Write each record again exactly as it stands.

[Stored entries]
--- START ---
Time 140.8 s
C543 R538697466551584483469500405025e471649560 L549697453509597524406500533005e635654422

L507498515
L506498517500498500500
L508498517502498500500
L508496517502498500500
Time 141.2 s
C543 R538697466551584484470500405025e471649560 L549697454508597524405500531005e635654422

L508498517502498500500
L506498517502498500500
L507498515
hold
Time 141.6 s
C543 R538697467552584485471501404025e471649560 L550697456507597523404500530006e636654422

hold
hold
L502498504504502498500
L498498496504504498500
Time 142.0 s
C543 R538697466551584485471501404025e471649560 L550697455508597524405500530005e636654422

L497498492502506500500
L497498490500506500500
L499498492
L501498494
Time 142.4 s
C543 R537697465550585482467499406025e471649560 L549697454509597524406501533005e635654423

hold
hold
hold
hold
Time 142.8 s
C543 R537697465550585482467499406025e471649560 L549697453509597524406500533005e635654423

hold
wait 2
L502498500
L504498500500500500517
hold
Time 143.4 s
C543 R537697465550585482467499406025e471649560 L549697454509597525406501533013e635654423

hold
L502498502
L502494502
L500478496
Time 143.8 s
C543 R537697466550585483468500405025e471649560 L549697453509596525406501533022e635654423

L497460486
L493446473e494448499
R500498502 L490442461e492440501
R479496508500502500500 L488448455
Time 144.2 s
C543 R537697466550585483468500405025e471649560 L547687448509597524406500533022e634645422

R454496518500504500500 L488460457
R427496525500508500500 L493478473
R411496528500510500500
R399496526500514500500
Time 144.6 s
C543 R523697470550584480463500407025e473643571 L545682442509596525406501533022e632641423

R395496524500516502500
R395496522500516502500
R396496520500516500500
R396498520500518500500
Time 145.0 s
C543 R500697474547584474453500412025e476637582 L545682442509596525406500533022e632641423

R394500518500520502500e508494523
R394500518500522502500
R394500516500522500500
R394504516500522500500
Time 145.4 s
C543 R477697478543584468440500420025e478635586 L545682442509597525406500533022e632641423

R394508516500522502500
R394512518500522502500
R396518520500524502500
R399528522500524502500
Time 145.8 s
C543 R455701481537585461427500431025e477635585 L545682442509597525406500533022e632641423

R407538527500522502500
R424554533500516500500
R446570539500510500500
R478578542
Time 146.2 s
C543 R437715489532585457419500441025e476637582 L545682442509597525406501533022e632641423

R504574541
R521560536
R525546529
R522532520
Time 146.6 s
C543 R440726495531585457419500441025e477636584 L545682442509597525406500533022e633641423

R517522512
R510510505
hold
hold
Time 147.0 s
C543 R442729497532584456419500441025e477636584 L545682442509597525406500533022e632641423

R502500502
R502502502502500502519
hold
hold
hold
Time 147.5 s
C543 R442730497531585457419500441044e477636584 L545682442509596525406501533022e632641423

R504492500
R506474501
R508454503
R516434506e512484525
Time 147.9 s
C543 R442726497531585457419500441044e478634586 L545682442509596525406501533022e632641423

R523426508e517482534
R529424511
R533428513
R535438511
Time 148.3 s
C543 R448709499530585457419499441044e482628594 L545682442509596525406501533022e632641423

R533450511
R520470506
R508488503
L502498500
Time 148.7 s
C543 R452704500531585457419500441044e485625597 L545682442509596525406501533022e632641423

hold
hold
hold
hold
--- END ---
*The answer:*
Time 140.8 s
C543 R538697466551584483469500405025e471649560 L549697453509597524406500533005e635654422

L507498515
L506498517500498500500
L508498517502498500500
L508496517502498500500
Time 141.2 s
C543 R538697466551584484470500405025e471649560 L549697454508597524405500531005e635654422

L508498517502498500500
L506498517502498500500
L507498515
hold
Time 141.6 s
C543 R538697467552584485471501404025e471649560 L550697456507597523404500530006e636654422

hold
hold
L502498504504502498500
L498498496504504498500
Time 142.0 s
C543 R538697466551584485471501404025e471649560 L550697455508597524405500530005e636654422

L497498492502506500500
L497498490500506500500
L499498492
L501498494
Time 142.4 s
C543 R537697465550585482467499406025e471649560 L549697454509597524406501533005e635654423

hold
hold
hold
hold
Time 142.8 s
C543 R537697465550585482467499406025e471649560 L549697453509597524406500533005e635654423

hold
wait 2
L502498500
L504498500500500500517
hold
Time 143.4 s
C543 R537697465550585482467499406025e471649560 L549697454509597525406501533013e635654423

hold
L502498502
L502494502
L500478496
Time 143.8 s
C543 R537697466550585483468500405025e471649560 L549697453509596525406501533022e635654423

L497460486
L493446473e494448499
R500498502 L490442461e492440501
R479496508500502500500 L488448455
Time 144.2 s
C543 R537697466550585483468500405025e471649560 L547687448509597524406500533022e634645422

R454496518500504500500 L488460457
R427496525500508500500 L493478473
R411496528500510500500
R399496526500514500500
Time 144.6 s
C543 R523697470550584480463500407025e473643571 L545682442509596525406501533022e632641423

R395496524500516502500
R395496522500516502500
R396496520500516500500
R396498520500518500500
Time 145.0 s
C543 R500697474547584474453500412025e476637582 L545682442509596525406500533022e632641423

R394500518500520502500e508494523
R394500518500522502500
R394500516500522500500
R394504516500522500500
Time 145.4 s
C543 R477697478543584468440500420025e478635586 L545682442509597525406500533022e632641423

R394508516500522502500
R394512518500522502500
R396518520500524502500
R399528522500524502500
Time 145.8 s
C543 R455701481537585461427500431025e477635585 L545682442509597525406500533022e632641423

R407538527500522502500
R424554533500516500500
R446570539500510500500
R478578542
Time 146.2 s
C543 R437715489532585457419500441025e476637582 L545682442509597525406501533022e632641423

R504574541
R521560536
R525546529
R522532520
Time 146.6 s
C543 R440726495531585457419500441025e477636584 L545682442509597525406500533022e633641423

R517522512
R510510505
hold
hold
Time 147.0 s
C543 R442729497532584456419500441025e477636584 L545682442509597525406500533022e632641423

R502500502
R502502502502500502519
hold
hold
hold
Time 147.5 s
C543 R442730497531585457419500441044e477636584 L545682442509596525406501533022e632641423

R504492500
R506474501
R508454503
R516434506e512484525
Time 147.9 s
C543 R442726497531585457419500441044e478634586 L545682442509596525406501533022e632641423

R523426508e517482534
R529424511
R533428513
R535438511
Time 148.3 s
C543 R448709499530585457419499441044e482628594 L545682442509596525406501533022e632641423

R533450511
R520470506
R508488503
L502498500
Time 148.7 s
C543 R452704500531585457419500441044e485625597 L545682442509596525406501533022e632641423

hold
hold
hold
hold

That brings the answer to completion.